Furthermore, the frame pointer FP is used in a C compiler to allocate a designated address for local variables, so as to speed up the function call and return performance.
Moreover, the present invention also provides several special function registers, which include a system option control register (SOCR), a program status register (PSR), and a stack overflow/underflow register (STOVUN).
1. The system option control register (SOCR): referring to FIG. 7A, an initial value of the system option control register is 0x000. Each bit of the register is interpreted as follows.
STKCHK: set this bit to automatically check the stack pointer overflow/underflow.
RAM: set an initial address of 0x0000 for interrupt/trap vectors.
FR: used to set a fraction operation for MUL (multiplication) and MAC instructions. If the FR bit is set, a result of the multiplication operation will be shifted to the left by one bit.

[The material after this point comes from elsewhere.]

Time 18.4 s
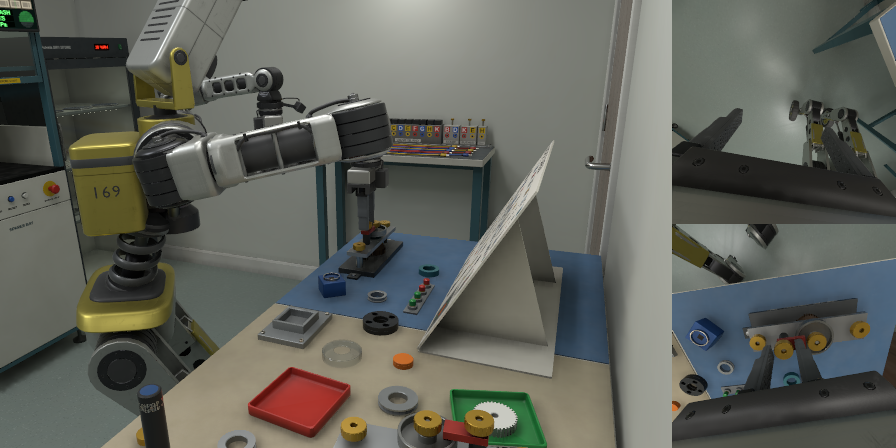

MAS: if the MAS bit is set, a saturation mode will start automatically. When the accumulator is in the saturation mode and also a 32-bit overflow occurs, the accumulator will hold a maximum negative value of FF80000000 or a maximum positive value of 007FFFFFFF according to an overflow direction.

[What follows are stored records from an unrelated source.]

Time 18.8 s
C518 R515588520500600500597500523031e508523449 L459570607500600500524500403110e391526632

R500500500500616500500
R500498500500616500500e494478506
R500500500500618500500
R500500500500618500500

NSEG: the NSEG bit can set to restrict a program code to be smaller than 64 K byte.
WS: this bit is used to set a wait-state number of the external ROM/RAM.

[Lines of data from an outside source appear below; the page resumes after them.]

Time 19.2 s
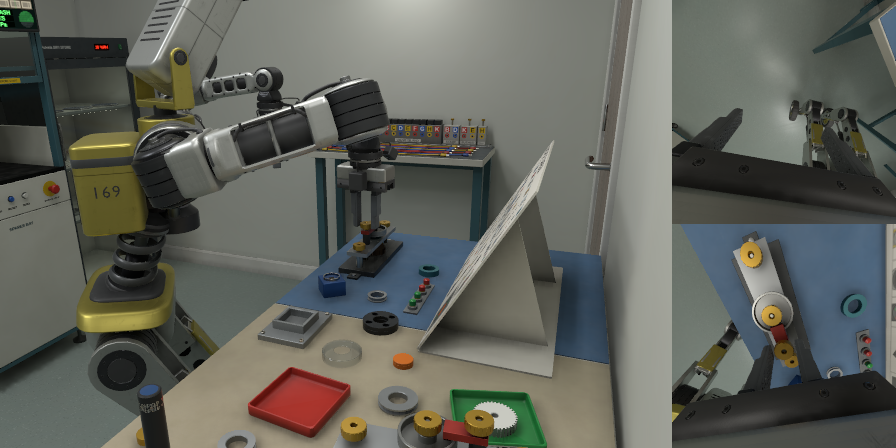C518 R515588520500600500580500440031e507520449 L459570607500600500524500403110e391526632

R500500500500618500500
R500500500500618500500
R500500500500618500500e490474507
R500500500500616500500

DW (Disable Watch Dog Timer): if this bit is set, a watchdog timer is canceled.
UP: to cancel the protected registers. Some data of registers are write-protect to avoid writing. If desiring to change the write-protect setting of the registers, the write-protect setting has to be canceled first.
IE: an Interrupt Enable bit.
2. Program status register (PSR): referring to FIG. 7B, an initial value of the program status register is 0X0000. Each bit of the register is interpreted as follows.
Z: represents a zero flag.
V: represents an overflow flag.
C: represents a carry flag.
N: represents a negative flag.
MV: represents an MAC (Multiply and Accumulate) overflow flag, which indicates the overflow of 40 bits excess in the MAC operation.
MS: an MAC saturation flag, which indicates the saturation in the MAC operation.
CPRI: priority information of the current process.
CIRQ: this bit will be automatically set to 1 by hardware when entering into interrupt service routine or exception handling routine. If CIRQ is 1, the other interrupt requests will be allowed only when the PRI of that interrupt is larger than CPRI. If CIRQ is 0, the other interrupt requests will be allowed when PRI of that interrupt is equal or larger than CPRI.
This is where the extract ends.